В XIV веке опись делается лишь местами и притом ярко-красным цветом, подчеркивая контрастом зеленость санкира. Затем опись темнеет, делается более связной и коричневой, но остается мягкой, живописного характера, а рационализму XVI века соответствует жесткая, словно пером, гравюрного характера опись черной краской. В XVII веке наряду с описью, правда, не такой заметной, появляется отборка (в Греции появившаяся ранее), т.е. серия белильных штрихов вдоль контура, наподобие гравюрных теней. Нужно было сказать еще, что глаза, брови, волосы, борода и усы наводятся составом вроде санкира, но более темным, называемом рефтью. Далее идет плавка лиц, соответствующая в доличном пробелке. Светлые места личного - лоб, щеки, нос - покрываются жидкой краской телесного цвета, в состав которой входит охра или, по-иконописному, вохра; отсюда вся часть иконописания носит название вохрения. Цвет этого вохрения весьма меняется в зависимости от времени и стиля иконы: розовое, заревого оттенка в XIV веке, оно близится к коричнево-оранжевому в XV, буреет и желтеет в XVI, в XVII снова делается архаизированным - розовым, А в XVIII - белым, вероятно, в подражание пудре. Поэтому более правильными являются иные названия вохрения, не связывающие его с определенной краской, но не вошедшие в иконописный словарь, а именно - инкарнат, инкарнация, как передача французского и английского термина (carnation). Эта первая вохра жидко подбивается смесью, стоящей между нею и санкиром. Подбивка смягчает резкость перехода красок; тут же смесью мумии с охрой или киноварью делается подрумянка лица. Затем наводится вторая охра, тоже плавью, она светлее первой и покрывает первую плавь, подрумяна, часть подбивки. Затем накладывается третий слой в местах самых светлых, называемый иногда оживками. Наконец, повторяется опись черт лица, расчерчиваются волосы, а в местах наибольшей ударности, отчасти световой, отчасти же структурной, делаются белилами тонкие черточки и узкие полоски, называемые первые - движками, а вторые - отметинами; иногда и те и другие называются насечками.

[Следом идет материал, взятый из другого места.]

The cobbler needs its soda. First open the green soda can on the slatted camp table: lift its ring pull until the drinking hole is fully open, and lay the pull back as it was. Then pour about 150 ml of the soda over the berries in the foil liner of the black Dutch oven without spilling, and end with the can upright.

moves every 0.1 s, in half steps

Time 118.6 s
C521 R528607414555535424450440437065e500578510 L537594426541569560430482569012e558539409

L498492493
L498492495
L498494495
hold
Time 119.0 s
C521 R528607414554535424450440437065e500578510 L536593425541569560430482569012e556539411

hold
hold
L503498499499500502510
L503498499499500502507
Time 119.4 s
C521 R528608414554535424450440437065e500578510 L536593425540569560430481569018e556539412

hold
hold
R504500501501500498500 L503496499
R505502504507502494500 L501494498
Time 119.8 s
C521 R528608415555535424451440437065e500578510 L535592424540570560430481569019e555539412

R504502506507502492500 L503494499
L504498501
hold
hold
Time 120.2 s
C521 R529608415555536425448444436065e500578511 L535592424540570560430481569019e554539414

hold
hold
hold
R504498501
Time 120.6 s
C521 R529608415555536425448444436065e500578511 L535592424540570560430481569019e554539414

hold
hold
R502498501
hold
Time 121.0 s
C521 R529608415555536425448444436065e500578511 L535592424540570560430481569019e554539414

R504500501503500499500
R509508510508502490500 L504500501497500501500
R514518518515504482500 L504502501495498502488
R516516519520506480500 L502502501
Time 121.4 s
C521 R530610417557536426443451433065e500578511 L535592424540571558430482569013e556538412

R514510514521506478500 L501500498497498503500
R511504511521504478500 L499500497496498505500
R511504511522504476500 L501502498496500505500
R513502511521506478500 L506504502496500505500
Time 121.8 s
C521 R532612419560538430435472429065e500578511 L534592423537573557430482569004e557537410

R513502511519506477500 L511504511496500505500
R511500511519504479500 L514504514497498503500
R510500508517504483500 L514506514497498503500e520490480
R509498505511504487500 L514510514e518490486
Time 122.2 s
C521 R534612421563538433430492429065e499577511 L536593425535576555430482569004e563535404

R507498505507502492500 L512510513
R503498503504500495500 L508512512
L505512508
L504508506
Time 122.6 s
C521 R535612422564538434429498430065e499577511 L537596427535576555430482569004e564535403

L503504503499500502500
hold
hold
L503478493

В иконах позднейших дальнейшее смягчение красочных переходов достигается тонкой белильной штриховкой - отборкой, но по характеру своему этот прием исключается духом иконописной техники, а необходимость его показывает неумелость мастера дать правильную плавку.
- По-видимому, писание иконы на этом заканчивается?
- Да, если не считать того, что в иконе есть душа ее - надписи. Но именно писание, а не работа в целом, ибо икона олифится, т. е. покрывается особо сваренным растительным маслом, и как процесс этой варки, так и способ покрытия им иконы есть дело большой ответственности и не без профессиональных тайн иконописцев. Так или иначе изготовленная и наведенная, с течением времени олифа получает совсем различный вид. А между тем, большая ошибка современных реставраторов - видеть в олифе только техническое средство сохранения красок и не учитывать ее как фактор художественный, приводящий краски к единству общего тона и дающий им глубину. Я уверен, что для различения стилей характерны и соответственные заолифки. В частности, не раз приходилось наблюдать как высокая художественная значительность иконы после снятия древней олифы, с ее золотистой теплотою, и покрытия новой бесцветной олифой явно утрачивалось, а икона начинала казаться какой-то подгрунтовкой к будущему произведению.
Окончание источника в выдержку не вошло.